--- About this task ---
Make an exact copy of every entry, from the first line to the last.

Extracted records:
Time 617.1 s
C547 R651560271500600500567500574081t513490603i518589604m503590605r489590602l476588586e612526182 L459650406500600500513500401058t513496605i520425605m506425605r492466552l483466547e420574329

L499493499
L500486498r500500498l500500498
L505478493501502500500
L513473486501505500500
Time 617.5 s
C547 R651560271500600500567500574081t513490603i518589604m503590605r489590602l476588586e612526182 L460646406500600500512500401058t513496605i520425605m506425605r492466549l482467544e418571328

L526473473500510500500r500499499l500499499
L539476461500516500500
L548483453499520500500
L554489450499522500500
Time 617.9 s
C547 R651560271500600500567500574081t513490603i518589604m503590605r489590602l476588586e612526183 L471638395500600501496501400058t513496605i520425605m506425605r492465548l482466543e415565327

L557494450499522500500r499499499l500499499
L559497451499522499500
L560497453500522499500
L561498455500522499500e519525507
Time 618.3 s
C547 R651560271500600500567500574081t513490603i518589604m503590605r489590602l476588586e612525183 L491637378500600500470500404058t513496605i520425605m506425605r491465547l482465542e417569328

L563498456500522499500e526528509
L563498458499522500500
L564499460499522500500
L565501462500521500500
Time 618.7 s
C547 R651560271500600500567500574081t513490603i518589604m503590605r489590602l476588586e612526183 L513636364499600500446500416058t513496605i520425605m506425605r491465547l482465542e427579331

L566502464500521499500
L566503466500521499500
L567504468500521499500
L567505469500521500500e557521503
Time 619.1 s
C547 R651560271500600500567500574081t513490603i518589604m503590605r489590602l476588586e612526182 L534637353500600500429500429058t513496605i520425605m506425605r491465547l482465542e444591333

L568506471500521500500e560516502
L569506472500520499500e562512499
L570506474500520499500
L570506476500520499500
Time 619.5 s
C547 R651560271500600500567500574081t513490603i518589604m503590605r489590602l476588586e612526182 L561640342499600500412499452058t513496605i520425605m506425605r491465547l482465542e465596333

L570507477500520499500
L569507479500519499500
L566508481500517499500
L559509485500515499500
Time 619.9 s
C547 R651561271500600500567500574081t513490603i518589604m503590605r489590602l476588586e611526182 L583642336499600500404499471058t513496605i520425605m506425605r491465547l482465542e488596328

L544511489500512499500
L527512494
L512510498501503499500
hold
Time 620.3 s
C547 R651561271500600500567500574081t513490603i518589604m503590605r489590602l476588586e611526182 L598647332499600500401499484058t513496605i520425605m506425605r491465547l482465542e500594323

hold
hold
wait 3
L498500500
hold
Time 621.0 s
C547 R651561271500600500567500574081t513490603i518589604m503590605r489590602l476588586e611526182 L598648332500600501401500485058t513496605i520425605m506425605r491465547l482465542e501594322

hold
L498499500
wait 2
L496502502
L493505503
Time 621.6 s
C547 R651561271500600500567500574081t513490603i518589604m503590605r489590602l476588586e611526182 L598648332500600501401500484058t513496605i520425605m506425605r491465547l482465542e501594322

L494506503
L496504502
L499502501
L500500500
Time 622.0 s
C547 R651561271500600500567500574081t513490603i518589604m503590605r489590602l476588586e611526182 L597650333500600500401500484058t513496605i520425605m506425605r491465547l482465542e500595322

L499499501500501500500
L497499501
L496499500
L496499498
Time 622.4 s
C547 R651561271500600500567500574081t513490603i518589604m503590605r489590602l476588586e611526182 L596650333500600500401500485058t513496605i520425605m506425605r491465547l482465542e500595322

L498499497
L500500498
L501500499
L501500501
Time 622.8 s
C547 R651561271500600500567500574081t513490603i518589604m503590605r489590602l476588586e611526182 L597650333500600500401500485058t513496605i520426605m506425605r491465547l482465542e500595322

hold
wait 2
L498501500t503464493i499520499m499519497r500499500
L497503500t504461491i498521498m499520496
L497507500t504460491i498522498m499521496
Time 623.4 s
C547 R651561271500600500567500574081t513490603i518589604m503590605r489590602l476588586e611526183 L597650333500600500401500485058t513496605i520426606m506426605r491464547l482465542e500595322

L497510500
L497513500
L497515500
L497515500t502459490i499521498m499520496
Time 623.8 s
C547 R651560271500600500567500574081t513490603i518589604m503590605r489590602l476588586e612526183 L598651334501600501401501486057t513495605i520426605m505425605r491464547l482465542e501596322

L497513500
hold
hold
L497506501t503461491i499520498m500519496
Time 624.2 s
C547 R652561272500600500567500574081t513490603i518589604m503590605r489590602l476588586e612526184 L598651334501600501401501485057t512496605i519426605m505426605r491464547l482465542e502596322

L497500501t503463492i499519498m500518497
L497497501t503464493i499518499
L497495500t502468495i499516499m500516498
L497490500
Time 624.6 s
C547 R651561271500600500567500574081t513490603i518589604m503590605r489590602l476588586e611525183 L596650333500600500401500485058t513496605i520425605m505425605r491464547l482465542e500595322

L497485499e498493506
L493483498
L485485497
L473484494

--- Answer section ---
Time 617.1 s
C547 R651560271500600500567500574081t513490603i518589604m503590605r489590602l476588586e612526182 L459650406500600500513500401058t513496605i520425605m506425605r492466552l483466547e420574329

L499493499
L500486498r500500498l500500498
L505478493501502500500
L513473486501505500500
Time 617.5 s
C547 R651560271500600500567500574081t513490603i518589604m503590605r489590602l476588586e612526182 L460646406500600500512500401058t513496605i520425605m506425605r492466549l482467544e418571328

L526473473500510500500r500499499l500499499
L539476461500516500500
L548483453499520500500
L554489450499522500500
Time 617.9 s
C547 R651560271500600500567500574081t513490603i518589604m503590605r489590602l476588586e612526183 L471638395500600501496501400058t513496605i520425605m506425605r492465548l482466543e415565327

L557494450499522500500r499499499l500499499
L559497451499522499500
L560497453500522499500
L561498455500522499500e519525507
Time 618.3 s
C547 R651560271500600500567500574081t513490603i518589604m503590605r489590602l476588586e612525183 L491637378500600500470500404058t513496605i520425605m506425605r491465547l482465542e417569328

L563498456500522499500e526528509
L563498458499522500500
L564499460499522500500
L565501462500521500500
Time 618.7 s
C547 R651560271500600500567500574081t513490603i518589604m503590605r489590602l476588586e612526183 L513636364499600500446500416058t513496605i520425605m506425605r491465547l482465542e427579331

L566502464500521499500
L566503466500521499500
L567504468500521499500
L567505469500521500500e557521503
Time 619.1 s
C547 R651560271500600500567500574081t513490603i518589604m503590605r489590602l476588586e612526182 L534637353500600500429500429058t513496605i520425605m506425605r491465547l482465542e444591333

L568506471500521500500e560516502
L569506472500520499500e562512499
L570506474500520499500
L570506476500520499500
Time 619.5 s
C547 R651560271500600500567500574081t513490603i518589604m503590605r489590602l476588586e612526182 L561640342499600500412499452058t513496605i520425605m506425605r491465547l482465542e465596333

L570507477500520499500
L569507479500519499500
L566508481500517499500
L559509485500515499500
Time 619.9 s
C547 R651561271500600500567500574081t513490603i518589604m503590605r489590602l476588586e611526182 L583642336499600500404499471058t513496605i520425605m506425605r491465547l482465542e488596328

L544511489500512499500
L527512494
L512510498501503499500
hold
Time 620.3 s
C547 R651561271500600500567500574081t513490603i518589604m503590605r489590602l476588586e611526182 L598647332499600500401499484058t513496605i520425605m506425605r491465547l482465542e500594323

hold
hold
wait 3
L498500500
hold
Time 621.0 s
C547 R651561271500600500567500574081t513490603i518589604m503590605r489590602l476588586e611526182 L598648332500600501401500485058t513496605i520425605m506425605r491465547l482465542e501594322

hold
L498499500
wait 2
L496502502
L493505503
Time 621.6 s
C547 R651561271500600500567500574081t513490603i518589604m503590605r489590602l476588586e611526182 L598648332500600501401500484058t513496605i520425605m506425605r491465547l482465542e501594322

L494506503
L496504502
L499502501
L500500500
Time 622.0 s
C547 R651561271500600500567500574081t513490603i518589604m503590605r489590602l476588586e611526182 L597650333500600500401500484058t513496605i520425605m506425605r491465547l482465542e500595322

L499499501500501500500
L497499501
L496499500
L496499498
Time 622.4 s
C547 R651561271500600500567500574081t513490603i518589604m503590605r489590602l476588586e611526182 L596650333500600500401500485058t513496605i520425605m506425605r491465547l482465542e500595322

L498499497
L500500498
L501500499
L501500501
Time 622.8 s
C547 R651561271500600500567500574081t513490603i518589604m503590605r489590602l476588586e611526182 L597650333500600500401500485058t513496605i520426605m506425605r491465547l482465542e500595322

hold
wait 2
L498501500t503464493i499520499m499519497r500499500
L497503500t504461491i498521498m499520496
L497507500t504460491i498522498m499521496
Time 623.4 s
C547 R651561271500600500567500574081t513490603i518589604m503590605r489590602l476588586e611526183 L597650333500600500401500485058t513496605i520426606m506426605r491464547l482465542e500595322

L497510500
L497513500
L497515500
L497515500t502459490i499521498m499520496
Time 623.8 s
C547 R651560271500600500567500574081t513490603i518589604m503590605r489590602l476588586e612526183 L598651334501600501401501486057t513495605i520426605m505425605r491464547l482465542e501596322

L497513500
hold
hold
L497506501t503461491i499520498m500519496
Time 624.2 s
C547 R652561272500600500567500574081t513490603i518589604m503590605r489590602l476588586e612526184 L598651334501600501401501485057t512496605i519426605m505426605r491464547l482465542e502596322

L497500501t503463492i499519498m500518497
L497497501t503464493i499518499
L497495500t502468495i499516499m500516498
L497490500
Time 624.6 s
C547 R651561271500600500567500574081t513490603i518589604m503590605r489590602l476588586e611525183 L596650333500600500401500485058t513496605i520425605m505425605r491464547l482465542e500595322

L497485499e498493506
L493483498
L485485497
L473484494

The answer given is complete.